Potentially deadly Clostridium difficile (C. diff), which sickened an estimated half million Americans one recent year, has gained notoriety as a hospital-acquired infection.

Patients who have taken antibiotics face an elevated risk of acquiring the diarrheal disease, and the majority of infections occur in health care facilities, research has shown.

Not everyone infected with C. diff is a patient in a hospital or nursing home, and researchers trying to get a better understanding of cases acquired in community settings. They have concluded that antibiotics prescribed by dentists may be contributing to the spread of C. diff, which in 2011 killed more than 29,000 people in this country alone.

Primary care dentists write about 10 percent of all antibiotic prescriptions filled by pharmacies each year. That adds up to about 26 million prescriptions annually, according to federal data.

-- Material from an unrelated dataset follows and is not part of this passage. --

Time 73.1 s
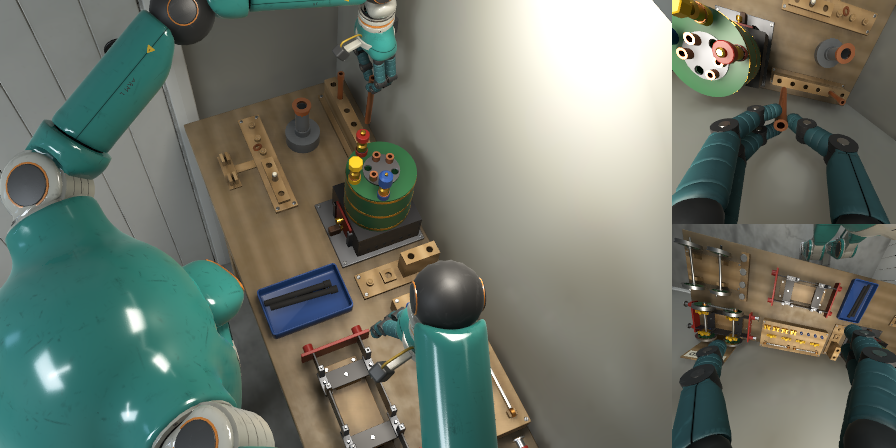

Concerns about antibiotic resistance and the spread of C. diff have fueled calls for responsible antibiotic use among medical providers in recent years. Researcher Stacy Holzbauer, an epidemiology field officer for the Centers for Disease Control and Prevention and the Minnesota Department of Health, told Medscape Medical News that dentists might not be as well-informed about the potential harms of antibiotic overuse,

Holzbauer and colleagues interviewed 1,626 people with community-acquired C. diff., and 926 reported they had been prescribed an antibiotic within three months of their illness; with 136 (15 percent) saying they had gotten the prescription from their dentist. The respondents came from five Minnesota counties and had acquired the disease between 2009 and 2015.

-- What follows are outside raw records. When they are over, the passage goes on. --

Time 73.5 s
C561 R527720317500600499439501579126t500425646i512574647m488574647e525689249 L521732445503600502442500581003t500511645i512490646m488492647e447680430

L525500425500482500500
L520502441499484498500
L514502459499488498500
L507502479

“I think the biggest issue is that dentists have been left out of the conversation because no one really recognized how large the dental prescribing was in the greater scheme of things, especially when it comes to outpatient prescribing,” said Holzbauer, who discussed her findings in a presentation at IDWeek 2017. The annual joint meeting of organizations including the Infectious Diseases Society of America (IDSA), which was held last October in San Diego.

Holzbauer said more study was needed to determine whether the Minnesota results could be generalized nationally.

Last year, Lauri Hicks, director of the Office of Antibiotic Stewardship at the Centers for Disease Control and Prevention raised similar concerns. Hicks urged dentists to follow evidence-based medical practices when prescribing antibiotics. “With data showing that 30 percent of all outpatient antibiotic prescriptions are unnecessary, it’s crucial that healthcare providers across all specialties commit to improving antibiotic prescribing in their individual practice settings,” she wrote.

“Due to barriers in data collection, it’s unclear exactly how much unnecessary antibiotic prescribing takes place in dentistry. However, there is concern that unnecessary and inappropriate prescribing is common in dental offices,” Hicks added.